The problem here is in the different interpretation of the resulting string fmt.Println
and console.log
do.
Let me first state that your Go code happens to work correctly without using proper decoding as I've suggested—because all the integers in the slice are UTF-16 code units in the "basic" range, so "dumb" conversion works, and produces the same string as the JS code does.
To see the both strings "as is" you could do this:
For Go, use fmt.Printf
with the %q
verb to see "special" Unicode (and ASCII) characters "escaped" using the Go rules in the printout:
fmt.Println("%q\n", string(int32s))
produces
"\býP8\x1eÜÙ*ë!Ó\x17çØê\x1a"
Notice these '\b', '\x1e' and other escapes:
As you can see, these are control characters, which are not printable.

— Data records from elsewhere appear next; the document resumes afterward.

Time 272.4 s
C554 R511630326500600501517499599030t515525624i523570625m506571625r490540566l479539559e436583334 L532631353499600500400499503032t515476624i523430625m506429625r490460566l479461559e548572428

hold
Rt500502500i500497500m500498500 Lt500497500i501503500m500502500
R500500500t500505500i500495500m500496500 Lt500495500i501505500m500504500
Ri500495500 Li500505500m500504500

For JS, print the value of the resulting string without using console.log
—just save its value in a variable then enter its name at the console and hit Enter—to have its value printed "as is":
> let int32s = [8, 253, 80, 56, 30, 220, 217, 42, 235, 33, 211, 23, 231, 216, 234, 26]

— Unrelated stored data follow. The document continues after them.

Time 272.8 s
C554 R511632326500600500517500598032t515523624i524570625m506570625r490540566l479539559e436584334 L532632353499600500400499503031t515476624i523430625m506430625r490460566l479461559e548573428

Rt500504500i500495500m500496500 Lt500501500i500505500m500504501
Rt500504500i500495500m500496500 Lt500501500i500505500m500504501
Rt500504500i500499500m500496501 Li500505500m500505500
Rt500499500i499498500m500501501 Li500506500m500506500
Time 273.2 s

> str = String.fromCharCode.apply(null, int32s);
> str
"\u0008ýP8\u001eÜÙ*ë!Ó\u0017çØê\u001a"
Note that the string contains the "\uXXXX" escapes. They define Unicode code points (BTW Go supports the same syntax), and these escapes define the same code points as can be seen in the Go example:
As you can see, the strings produced are the same, with the only difference is that Go's string is encoded in UTF-8, and because of this, peering into its contents using fmt.Printf
and %q
looks at the encoded bytes, and that's why Go prints their "escapes" using "minimal" encoding, but we could use escaping from the JS example as well: you can check than running
fmt.Println("\býP8\x1eÜÙ*ë!Ó\x17çØê\x1a" == "\u0008ýP8\u001eÜÙ*ë!Ó\u0017çØê\u001a")
prints true
.
So, as you can see by now, console.log
replaces each non-printable character with the special Unicode code point U+FFFD, which is called Unicode replacement character, usually rendered as a black rhombus with a white question mark in it.
Go's fmt.Println
does not do that: it merely sends these bytes "as is" to the output.
Hope this explains the observed difference.